Department of Statistics and Data Science, Carnegie Mellon University, Pittsburgh, PA 15213.
Machine Learning Department, Carnegie Mellon University, Pittsburgh, PA 15213.
Proc Natl Acad Sci U S A. 2024 Sep 10;121(37):e2316256121. doi: 10.1073/pnas.2316256121. Epub 2024 Sep 3.

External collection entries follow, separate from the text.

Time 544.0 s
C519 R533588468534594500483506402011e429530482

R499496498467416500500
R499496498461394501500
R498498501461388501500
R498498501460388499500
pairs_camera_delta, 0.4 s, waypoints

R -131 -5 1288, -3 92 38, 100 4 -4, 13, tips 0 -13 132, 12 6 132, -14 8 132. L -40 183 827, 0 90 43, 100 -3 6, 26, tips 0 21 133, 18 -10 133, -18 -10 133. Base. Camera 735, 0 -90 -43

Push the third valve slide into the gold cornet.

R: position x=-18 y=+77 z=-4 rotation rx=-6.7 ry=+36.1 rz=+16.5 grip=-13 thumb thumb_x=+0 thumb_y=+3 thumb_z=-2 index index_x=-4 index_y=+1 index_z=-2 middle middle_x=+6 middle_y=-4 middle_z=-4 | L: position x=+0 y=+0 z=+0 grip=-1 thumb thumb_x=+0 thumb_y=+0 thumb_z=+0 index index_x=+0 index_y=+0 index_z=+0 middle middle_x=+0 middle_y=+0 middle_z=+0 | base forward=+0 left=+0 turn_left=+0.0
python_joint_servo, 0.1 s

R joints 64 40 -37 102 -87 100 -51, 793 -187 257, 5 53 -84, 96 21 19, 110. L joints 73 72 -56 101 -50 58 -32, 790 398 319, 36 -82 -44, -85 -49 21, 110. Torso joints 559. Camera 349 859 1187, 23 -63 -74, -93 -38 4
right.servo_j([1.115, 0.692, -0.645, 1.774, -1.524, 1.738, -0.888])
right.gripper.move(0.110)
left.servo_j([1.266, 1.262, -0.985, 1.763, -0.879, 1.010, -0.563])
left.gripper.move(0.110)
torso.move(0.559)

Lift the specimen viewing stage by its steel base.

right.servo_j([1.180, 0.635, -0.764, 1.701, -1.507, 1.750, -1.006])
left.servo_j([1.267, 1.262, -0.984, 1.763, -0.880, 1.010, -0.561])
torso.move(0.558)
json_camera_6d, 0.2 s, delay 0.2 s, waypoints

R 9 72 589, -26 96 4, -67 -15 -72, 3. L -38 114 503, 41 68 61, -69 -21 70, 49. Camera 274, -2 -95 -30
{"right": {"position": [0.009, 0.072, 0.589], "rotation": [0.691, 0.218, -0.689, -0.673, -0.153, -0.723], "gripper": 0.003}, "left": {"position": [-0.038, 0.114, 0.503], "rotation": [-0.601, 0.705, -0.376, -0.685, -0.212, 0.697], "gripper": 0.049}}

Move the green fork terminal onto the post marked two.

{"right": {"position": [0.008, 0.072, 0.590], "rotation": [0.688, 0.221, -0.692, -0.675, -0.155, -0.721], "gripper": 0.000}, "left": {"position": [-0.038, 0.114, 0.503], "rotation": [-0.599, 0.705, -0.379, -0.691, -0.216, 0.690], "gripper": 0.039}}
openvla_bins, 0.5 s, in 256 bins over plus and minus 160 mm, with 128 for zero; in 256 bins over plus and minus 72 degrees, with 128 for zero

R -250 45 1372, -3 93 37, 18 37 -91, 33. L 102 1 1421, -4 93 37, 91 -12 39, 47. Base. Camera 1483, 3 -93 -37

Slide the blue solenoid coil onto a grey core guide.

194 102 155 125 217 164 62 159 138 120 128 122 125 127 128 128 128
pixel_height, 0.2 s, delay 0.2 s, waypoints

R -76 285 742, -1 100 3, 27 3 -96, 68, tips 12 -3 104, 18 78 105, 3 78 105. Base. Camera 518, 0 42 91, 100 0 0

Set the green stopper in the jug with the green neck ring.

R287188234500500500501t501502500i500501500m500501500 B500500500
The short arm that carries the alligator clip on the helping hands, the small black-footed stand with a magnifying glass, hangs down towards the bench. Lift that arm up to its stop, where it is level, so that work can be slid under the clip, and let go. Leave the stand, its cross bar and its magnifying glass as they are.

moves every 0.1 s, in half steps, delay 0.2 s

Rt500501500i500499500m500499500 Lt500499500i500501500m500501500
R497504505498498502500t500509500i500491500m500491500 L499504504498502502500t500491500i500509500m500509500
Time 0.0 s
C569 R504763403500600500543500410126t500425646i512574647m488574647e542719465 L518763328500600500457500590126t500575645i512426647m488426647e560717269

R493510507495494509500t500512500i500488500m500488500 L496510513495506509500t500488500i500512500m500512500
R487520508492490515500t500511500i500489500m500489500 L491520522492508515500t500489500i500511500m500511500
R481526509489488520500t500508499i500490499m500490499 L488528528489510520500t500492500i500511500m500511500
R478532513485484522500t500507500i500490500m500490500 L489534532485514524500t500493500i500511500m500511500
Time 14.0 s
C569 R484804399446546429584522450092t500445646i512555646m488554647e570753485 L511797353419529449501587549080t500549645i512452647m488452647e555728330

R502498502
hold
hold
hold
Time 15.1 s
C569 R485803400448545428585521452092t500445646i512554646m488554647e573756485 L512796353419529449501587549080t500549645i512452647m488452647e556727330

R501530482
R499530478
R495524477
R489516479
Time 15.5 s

Trajectory inference methods are essential for analyzing the developmental paths of cells in single-cell sequencing datasets. It provides insights into cellular differentiation, transitions, and lineage hierarchies, helping unravel the dynamic processes underlying development and disease progression. However, many existing tools lack a coherent statistical model and reliable uncertainty quantification, limiting their utility and robustness. In this paper, we introduce VITAE (Variational Inference for Trajectory by AutoEncoder), a statistical approach that integrates a latent hierarchical mixture model with variational autoencoders to infer trajectories. The statistical hierarchical model enhances the interpretability of our framework, while the posterior approximations generated by our variational autoencoder ensure computational efficiency and provide uncertainty quantification of cell projections along trajectories. Specifically, VITAE enables simultaneous trajectory inference and data integration, improving the accuracy of learning a joint trajectory structure in the presence of biological and technical heterogeneity across datasets. We show that VITAE outperforms other state-of-the-art trajectory inference methods on both real and synthetic data under various trajectory topologies. Furthermore, we apply VITAE to jointly analyze three distinct single-cell RNA sequencing datasets of the mouse neocortex, unveiling comprehensive developmental lineages of projection neurons. VITAE effectively reduces batch effects within and across datasets and uncovers finer structures that might be overlooked in individual datasets. Additionally, we showcase VITAE's efficacy in integrative analyses of multiomic datasets with continuous cell population structures.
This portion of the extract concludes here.